Crooked Zebra
- Author: Bob Weltlich
- Language: English
- Genre: Crime novel
- Publisher: AuthorHouse
- Publication date: 24 November 2004
- Publication place: United States
- Media type: Print (paperback)
- Pages: 352 pp
- ISBN: 978-1-4208-0846-9
- OCLC: 60642958

= Crooked Zebra =

Book by Bob Weltlich

Crooked Zebra is a 2004 novel by former University of Texas college basketball coach Bob Weltlich.

==Plot==
Jim Stanton, the narrator, tells the tale of Bob Girard, a former college basketball player who now runs a popular basketball camp for children in South Florida.
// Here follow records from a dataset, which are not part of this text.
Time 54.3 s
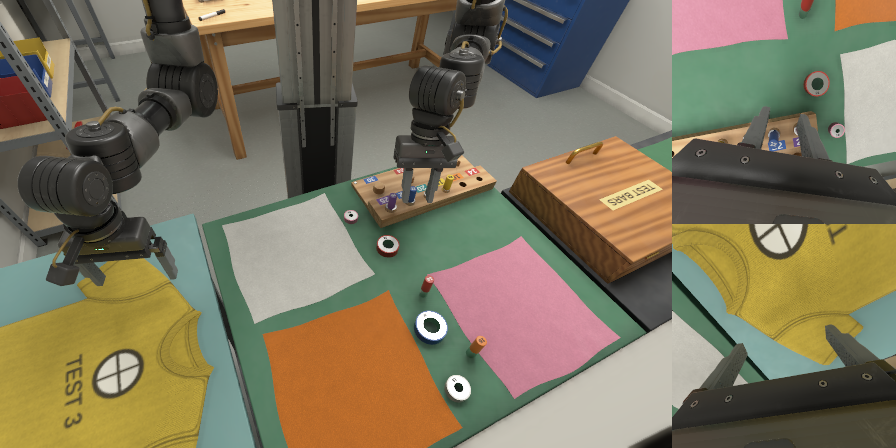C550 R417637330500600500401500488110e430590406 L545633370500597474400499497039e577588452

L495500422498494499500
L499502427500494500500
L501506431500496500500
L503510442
Chad Payne, an eleven-year-old basketball phenom, sneaks into the camp. Girard rescues Chad from a broken home and encourages him. Eventually, Chad grows up, becomes a star and signs with Duke University. Meanwhile, Girard becomes a college basketball referee with troubled finances.

Bob begins to make extra money by fixing games, he becomes so good at it, and so greedy, that he, with support from the mafia, attempts to fix the national championship game.

==Reviews==
- Bob Knight, former head basketball coach at Texas Tech University and Indiana University, calls Crooked Zebra “Entertaining, exciting and an easy read. This story may be closer to the truth than many people would like to believe... An insightful novel that examines the susceptibility of college basketball to the whims of gamblers...".
- Crooked Zebra has been featured in USA Today, Fort Worth Star-Telegram, Memphis Commercial Appeal and several other newspapers.